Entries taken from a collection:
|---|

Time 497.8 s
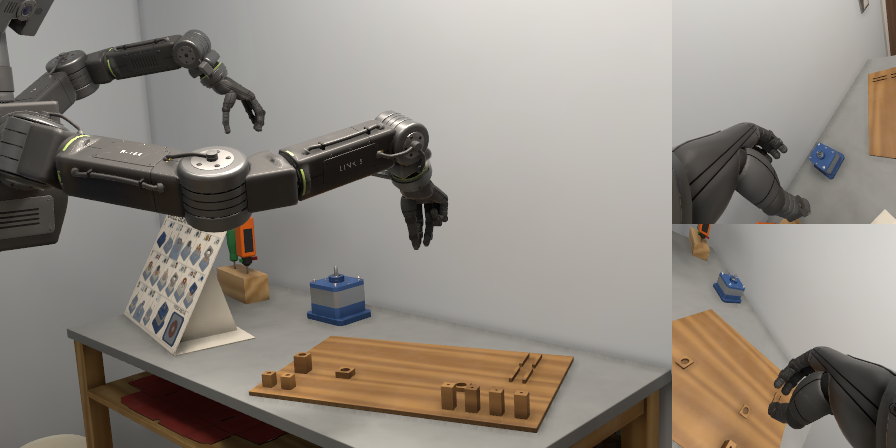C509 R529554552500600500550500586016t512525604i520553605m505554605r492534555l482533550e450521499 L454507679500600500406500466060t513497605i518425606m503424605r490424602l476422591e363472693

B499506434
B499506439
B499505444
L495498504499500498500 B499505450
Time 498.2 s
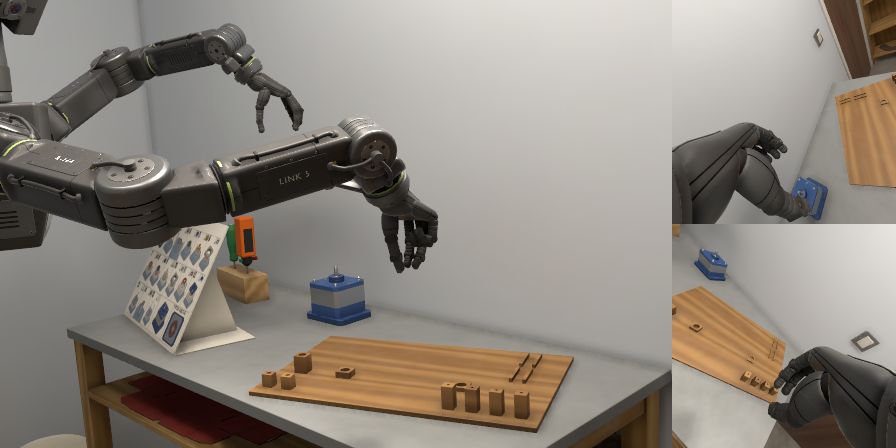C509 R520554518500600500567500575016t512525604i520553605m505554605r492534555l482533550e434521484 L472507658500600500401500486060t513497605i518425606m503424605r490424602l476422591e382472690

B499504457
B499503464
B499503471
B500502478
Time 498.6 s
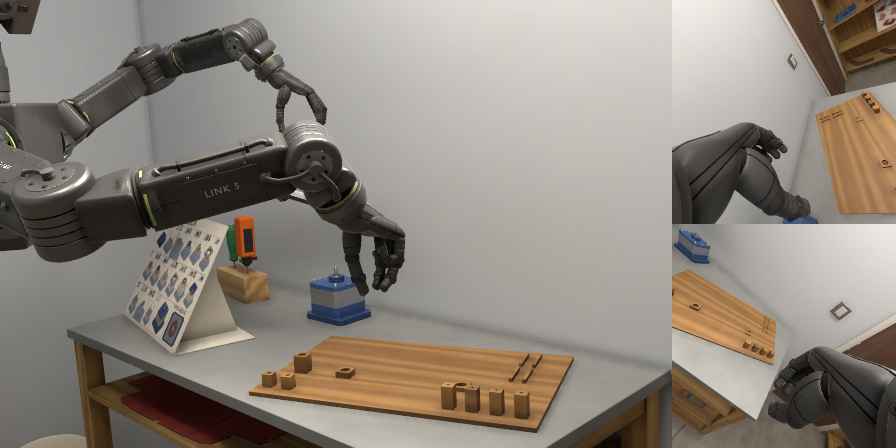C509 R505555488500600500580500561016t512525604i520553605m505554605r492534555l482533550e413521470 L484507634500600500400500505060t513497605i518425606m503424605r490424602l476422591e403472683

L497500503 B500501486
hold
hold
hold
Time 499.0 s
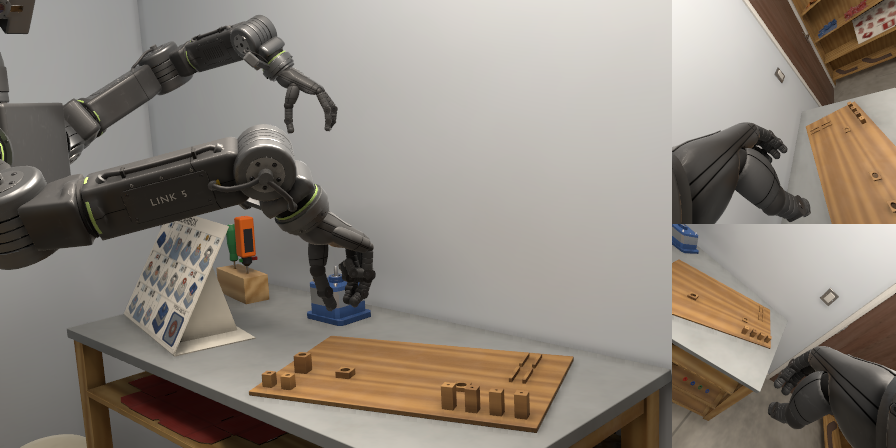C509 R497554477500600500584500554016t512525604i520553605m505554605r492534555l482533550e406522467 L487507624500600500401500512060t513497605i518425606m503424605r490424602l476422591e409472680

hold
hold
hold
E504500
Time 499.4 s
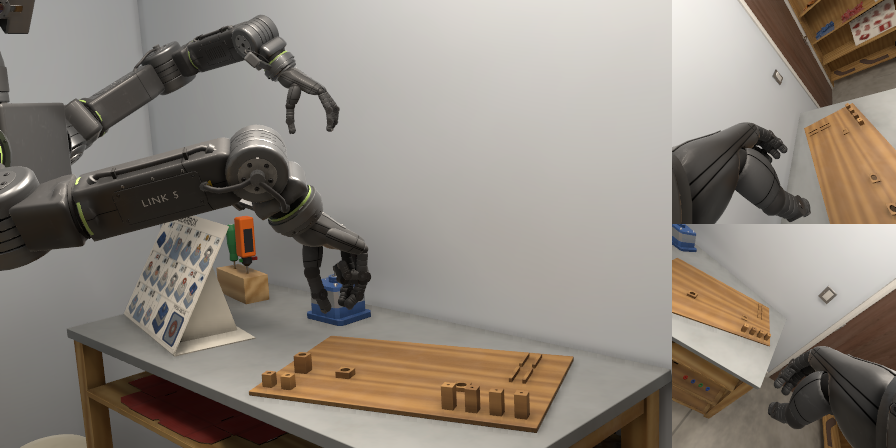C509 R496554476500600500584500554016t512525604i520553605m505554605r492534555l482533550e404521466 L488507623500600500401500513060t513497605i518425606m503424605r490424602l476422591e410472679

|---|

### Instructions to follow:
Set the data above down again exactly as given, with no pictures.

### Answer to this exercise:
Time 497.8 s
C509 R529554552500600500550500586016t512525604i520553605m505554605r492534555l482533550e450521499 L454507679500600500406500466060t513497605i518425606m503424605r490424602l476422591e363472693

B499506434
B499506439
B499505444
L495498504499500498500 B499505450
Time 498.2 s
C509 R520554518500600500567500575016t512525604i520553605m505554605r492534555l482533550e434521484 L472507658500600500401500486060t513497605i518425606m503424605r490424602l476422591e382472690

B499504457
B499503464
B499503471
B500502478
Time 498.6 s
C509 R505555488500600500580500561016t512525604i520553605m505554605r492534555l482533550e413521470 L484507634500600500400500505060t513497605i518425606m503424605r490424602l476422591e403472683

L497500503 B500501486
hold
hold
hold
Time 499.0 s
C509 R497554477500600500584500554016t512525604i520553605m505554605r492534555l482533550e406522467 L487507624500600500401500512060t513497605i518425606m503424605r490424602l476422591e409472680

hold
hold
hold
E504500
Time 499.4 s
C509 R496554476500600500584500554016t512525604i520553605m505554605r492534555l482533550e404521466 L488507623500600500401500513060t513497605i518425606m503424605r490424602l476422591e410472679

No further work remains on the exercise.